She said: “It will still be a very moving experience.
“It’s such a shame not to actually be with the other winners and to meet the judges face-to-face but it will be a momentous opportunity nonetheless.”
The teenager has been awarded with a writing residential course at the Arvon Centre, The Hurst, during the February 2021 half-term.
Natasha Ryan of the Poetry Society said: “This is an amazing and impressive achievement.”

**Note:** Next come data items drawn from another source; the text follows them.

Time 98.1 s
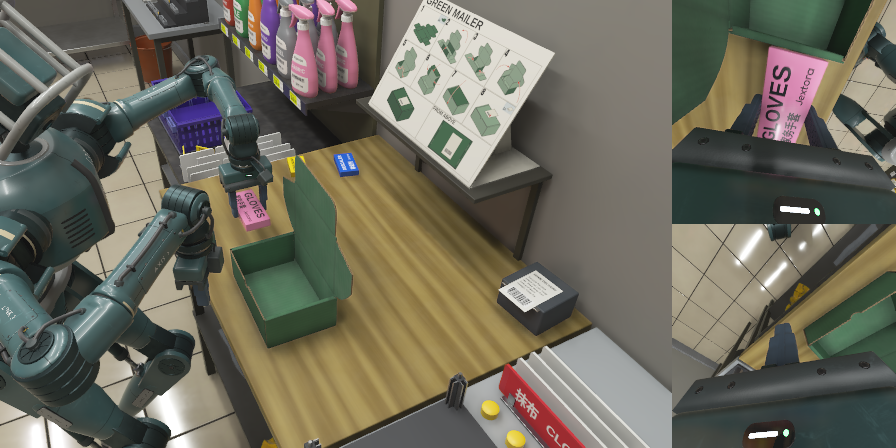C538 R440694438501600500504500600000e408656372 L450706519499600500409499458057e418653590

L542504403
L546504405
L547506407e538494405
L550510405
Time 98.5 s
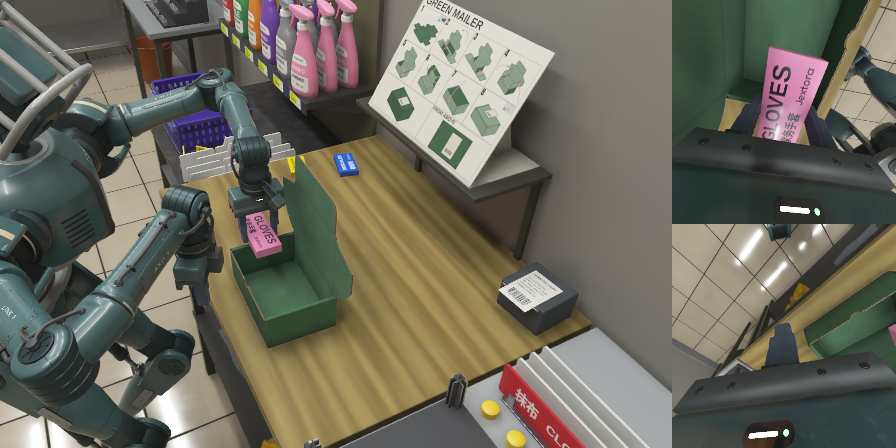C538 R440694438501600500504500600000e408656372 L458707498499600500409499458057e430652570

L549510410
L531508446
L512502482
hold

*///TOTAL///* by Anna Gilmore Heezen
All slow summer long £9.99
I have been living £6.90
in a glass jar of anxiety £16.60
and dreading £7.68
a day in August £6.57
when a devious envelope £12.90
with a barbed paper tongue £3.76
will slither through the door £2.46
to determine my fate £6.83
with only a few £5.80
letters: grades that might £5.45
be as sharp as blades £9.90
or as soft as rising dough. £5.67
At the end of the day, is this £3.54
all that I amount to? £12.80
Five letters on a flimsy £6.53
ghost of paper? £6.45
The narrowest indication £3.87
of my past £7.90
and my future. £14.90
God, these £1.65
endless days of waiting £8.76
and balancing on these tenterhook £17.76
cobweb tightropes just won’t do, £4.50
they just won’t do. £14.90
*********************
I don’t want to be calculated £8.76
counted, £6.84
or summed up £7.36
in cold numbers and letters £3.56
that are typed by robotic fingers £4.90
that have no grace nor growth, £23.90
because I am breathtakingly £16.00
three-dimensional, and £5.35
to total me £2.95
would be like #0.90
trying to add up the breeze. #??.??????